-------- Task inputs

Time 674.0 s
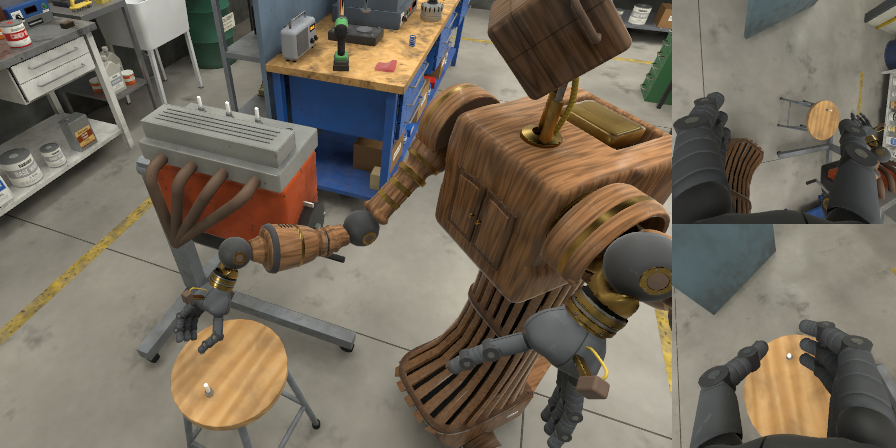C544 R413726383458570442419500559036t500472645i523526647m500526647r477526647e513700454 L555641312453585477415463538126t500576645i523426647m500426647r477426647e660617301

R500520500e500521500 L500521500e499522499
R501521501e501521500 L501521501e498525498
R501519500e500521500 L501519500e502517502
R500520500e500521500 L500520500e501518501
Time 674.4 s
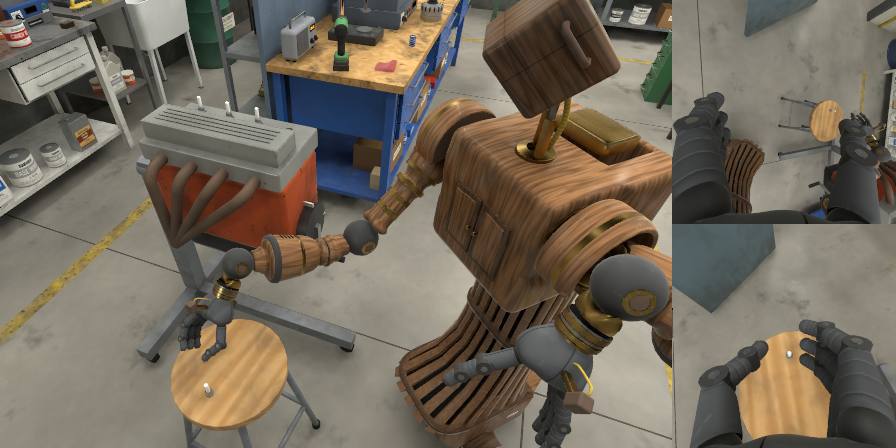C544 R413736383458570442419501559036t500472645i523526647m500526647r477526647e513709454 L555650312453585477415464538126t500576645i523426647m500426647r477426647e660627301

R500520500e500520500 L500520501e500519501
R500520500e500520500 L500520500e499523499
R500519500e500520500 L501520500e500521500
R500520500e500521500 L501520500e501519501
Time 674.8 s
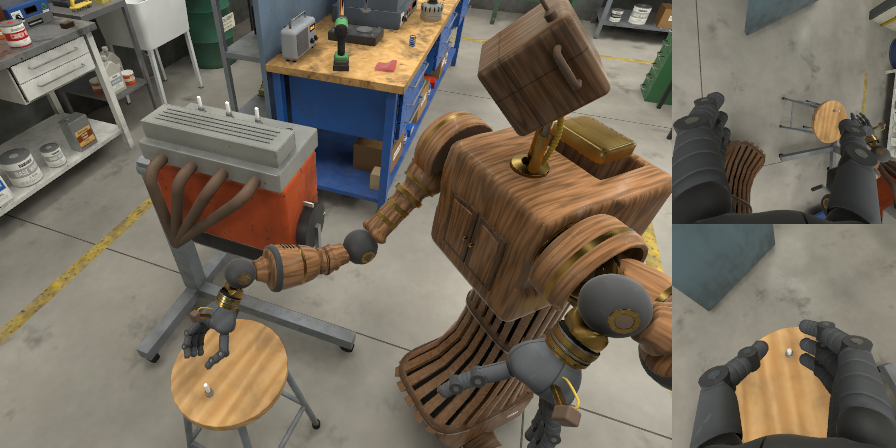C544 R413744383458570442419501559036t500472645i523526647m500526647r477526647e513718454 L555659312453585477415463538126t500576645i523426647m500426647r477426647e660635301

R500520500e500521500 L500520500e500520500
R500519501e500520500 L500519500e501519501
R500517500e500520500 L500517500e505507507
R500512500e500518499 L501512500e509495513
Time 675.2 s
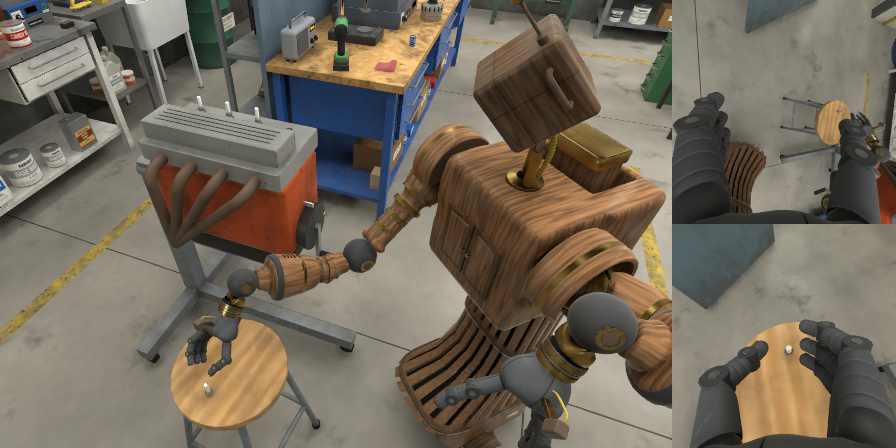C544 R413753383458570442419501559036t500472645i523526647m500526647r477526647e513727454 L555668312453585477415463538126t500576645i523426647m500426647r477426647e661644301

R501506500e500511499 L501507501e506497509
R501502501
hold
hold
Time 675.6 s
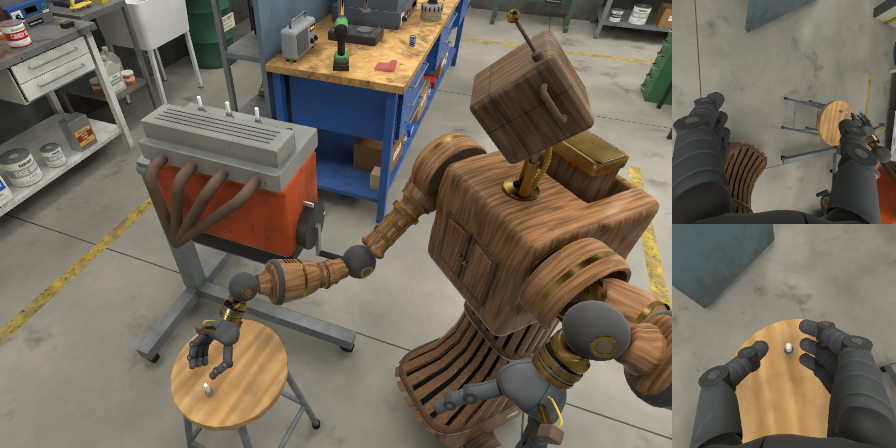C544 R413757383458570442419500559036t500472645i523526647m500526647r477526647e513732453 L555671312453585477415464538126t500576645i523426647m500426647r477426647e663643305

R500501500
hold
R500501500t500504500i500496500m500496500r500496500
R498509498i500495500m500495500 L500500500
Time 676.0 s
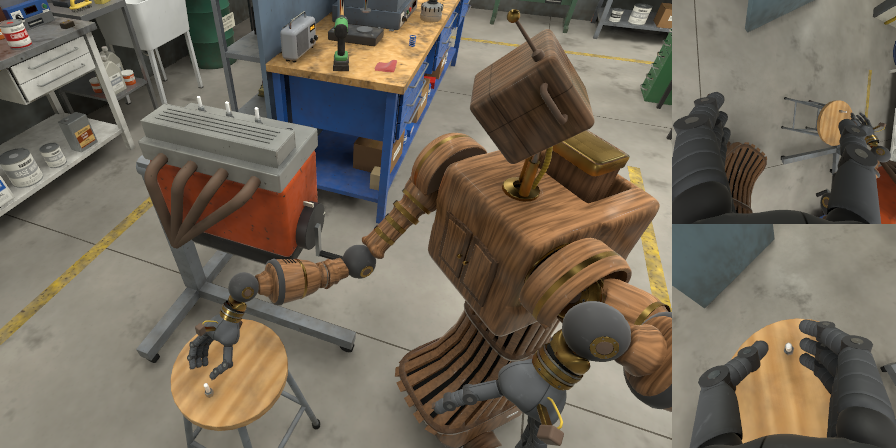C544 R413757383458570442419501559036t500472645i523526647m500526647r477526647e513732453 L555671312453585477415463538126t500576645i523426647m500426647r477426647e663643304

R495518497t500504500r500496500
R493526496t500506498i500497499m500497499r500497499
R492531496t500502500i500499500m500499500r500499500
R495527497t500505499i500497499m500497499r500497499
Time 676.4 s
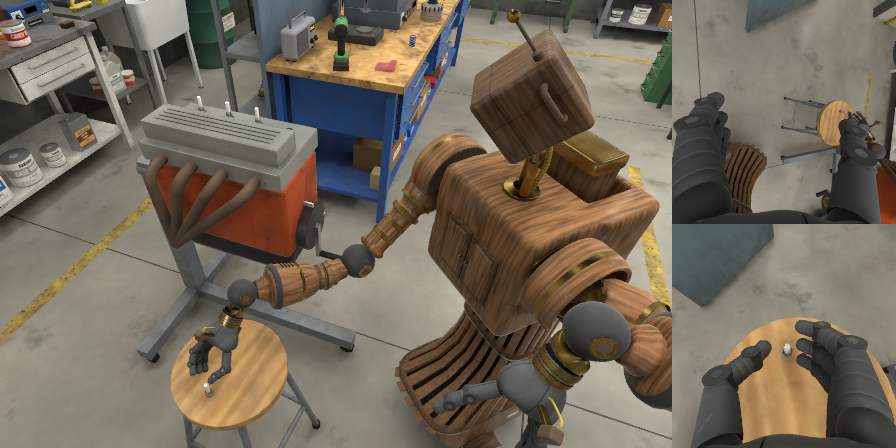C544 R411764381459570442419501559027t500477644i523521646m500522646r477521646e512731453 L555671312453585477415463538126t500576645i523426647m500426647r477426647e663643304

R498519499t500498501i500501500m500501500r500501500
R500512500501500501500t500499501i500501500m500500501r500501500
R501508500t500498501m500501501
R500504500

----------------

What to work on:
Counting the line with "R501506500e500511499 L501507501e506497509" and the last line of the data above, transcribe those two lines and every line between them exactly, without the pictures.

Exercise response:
R501506500e500511499 L501507501e506497509
R501502501
hold
hold
Time 675.6 s
C544 R413757383458570442419500559036t500472645i523526647m500526647r477526647e513732453 L555671312453585477415464538126t500576645i523426647m500426647r477426647e663643305

R500501500
hold
R500501500t500504500i500496500m500496500r500496500
R498509498i500495500m500495500 L500500500
Time 676.0 s
C544 R413757383458570442419501559036t500472645i523526647m500526647r477526647e513732453 L555671312453585477415463538126t500576645i523426647m500426647r477426647e663643304

R495518497t500504500r500496500
R493526496t500506498i500497499m500497499r500497499
R492531496t500502500i500499500m500499500r500499500
R495527497t500505499i500497499m500497499r500497499
Time 676.4 s
C544 R411764381459570442419501559027t500477644i523521646m500522646r477521646e512731453 L555671312453585477415463538126t500576645i523426647m500426647r477426647e663643304

R498519499t500498501i500501500m500501500r500501500
R500512500501500501500t500499501i500501500m500500501r500501500
R501508500t500498501m500501501
R500504500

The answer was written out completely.